Keep your records. The IRS generally has three years to audit a return. Store your donation receipts, itemized lists, and any photos of donated items for at least three years from the filing date. Digital records with timestamps are easier to preserve than paper, and they’re searchable when you need them.
Related donation value guides
This post is part of a content cluster covering major donation categories. For values in other categories:
- Goodwill Donation Value Guide — full hub — overview of FMV, IRS rules, and all major categories
- Clothing Donation Value Guide — adult and kids clothing, shoes, accessories
- Books & Media Donation Value Guide — books, DVDs, CDs, video games
A few final questions, answered
Can I donate an expired car seat for a tax deduction?
No. Most charities won’t accept expired car seats, and a charity must be able to use or sell the item for it to qualify for a deduction. Car seats typically expire 6–10 years from the manufacture date printed on the seat itself. If yours is past that date, the IRS would not allow a deduction because the item has no usable fair market value to a recipient. Dispose of expired car seats through manufacturer take-back programs or local recycling events.
Are used baby toys and stuffed animals tax deductible?
Yes, if they meet IRS condition requirements. Toys and stuffed animals must be in good used condition or better — clean, functional, with no missing pieces. Sanitize hard plastic toys and machine-wash plush items (if the label allows) before donating. The IRS does not allow deductions for items in poor condition unless a single item is valued over $500 and accompanied by a qualified appraisal. For most donated toys, use the fair market value ranges in the table above and keep your donation receipt.
Will Goodwill take recalled toys or drop-side cribs?
No. Goodwill and most other charities refuse items subject to safety recalls, and they are prohibited by law from reselling them. Drop-side cribs have been banned by the Consumer Product Safety Commission (CPSC) since 2011 and cannot be donated or resold. Before donating any toy or baby gear, search the CPSC recall database at recalls.gov to confirm the item is not on the list. If it is recalled, you cannot donate it, and it does not qualify for a tax deduction.

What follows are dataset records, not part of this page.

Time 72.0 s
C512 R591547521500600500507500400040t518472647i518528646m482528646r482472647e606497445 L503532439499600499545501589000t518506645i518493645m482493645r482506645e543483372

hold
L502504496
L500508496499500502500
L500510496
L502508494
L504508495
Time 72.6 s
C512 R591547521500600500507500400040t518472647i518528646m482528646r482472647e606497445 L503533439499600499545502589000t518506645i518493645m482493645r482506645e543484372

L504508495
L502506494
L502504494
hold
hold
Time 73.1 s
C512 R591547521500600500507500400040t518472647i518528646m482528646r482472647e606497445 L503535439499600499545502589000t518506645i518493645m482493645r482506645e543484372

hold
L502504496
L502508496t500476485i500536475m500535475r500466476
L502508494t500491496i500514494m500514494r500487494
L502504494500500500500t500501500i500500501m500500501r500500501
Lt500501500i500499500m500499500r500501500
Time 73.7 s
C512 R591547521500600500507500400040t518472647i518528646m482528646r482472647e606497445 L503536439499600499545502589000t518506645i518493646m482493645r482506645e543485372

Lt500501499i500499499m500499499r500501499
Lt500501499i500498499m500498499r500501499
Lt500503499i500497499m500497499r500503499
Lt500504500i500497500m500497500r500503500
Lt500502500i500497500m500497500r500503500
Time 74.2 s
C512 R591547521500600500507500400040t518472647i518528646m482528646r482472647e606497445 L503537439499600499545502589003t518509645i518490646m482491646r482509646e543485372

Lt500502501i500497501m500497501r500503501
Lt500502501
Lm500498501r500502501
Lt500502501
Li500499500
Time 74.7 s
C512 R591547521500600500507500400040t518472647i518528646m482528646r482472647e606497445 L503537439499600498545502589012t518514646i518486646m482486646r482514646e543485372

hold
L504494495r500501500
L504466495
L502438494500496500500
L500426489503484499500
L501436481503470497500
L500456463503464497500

How do I check if a toy or baby product has been recalled?
Visit recalls.gov or go directly to the Consumer Product Safety Commission database at cpsc.gov. You can search by product name, brand, or category. For older items, check the label for a model number and use that in your search. It takes about two minutes and can save you from accidentally donating an unsafe item — and from claiming a deduction on something that has no legitimate resale value. Set this as a quick step in your donation prep routine before any drop-off.

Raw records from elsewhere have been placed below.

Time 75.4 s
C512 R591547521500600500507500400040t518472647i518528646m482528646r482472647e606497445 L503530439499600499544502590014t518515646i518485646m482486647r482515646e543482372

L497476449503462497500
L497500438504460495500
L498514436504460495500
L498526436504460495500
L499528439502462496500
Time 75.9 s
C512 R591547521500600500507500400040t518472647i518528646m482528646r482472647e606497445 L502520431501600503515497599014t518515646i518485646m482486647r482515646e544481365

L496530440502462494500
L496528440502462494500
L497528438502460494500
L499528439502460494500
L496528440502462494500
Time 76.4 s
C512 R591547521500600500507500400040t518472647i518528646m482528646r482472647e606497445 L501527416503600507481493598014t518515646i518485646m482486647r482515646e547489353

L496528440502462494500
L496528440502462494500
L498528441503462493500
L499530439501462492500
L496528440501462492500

How much can I deduct for donating a stroller or high chair?
The deduction is the fair market value of the item in its current condition — typically $25–$150 for a full-size stroller and $15–$75 for a high chair, based on thrift-store resale prices. A travel system (stroller plus car seat together) can range from $50–$250 if the car seat has not expired and the set is in good condition. Always verify the car seat expiration date before including it in a donated travel system. Keep your charity receipt and, if your total non-cash donations exceed $500, file IRS Form 8283 with your tax return.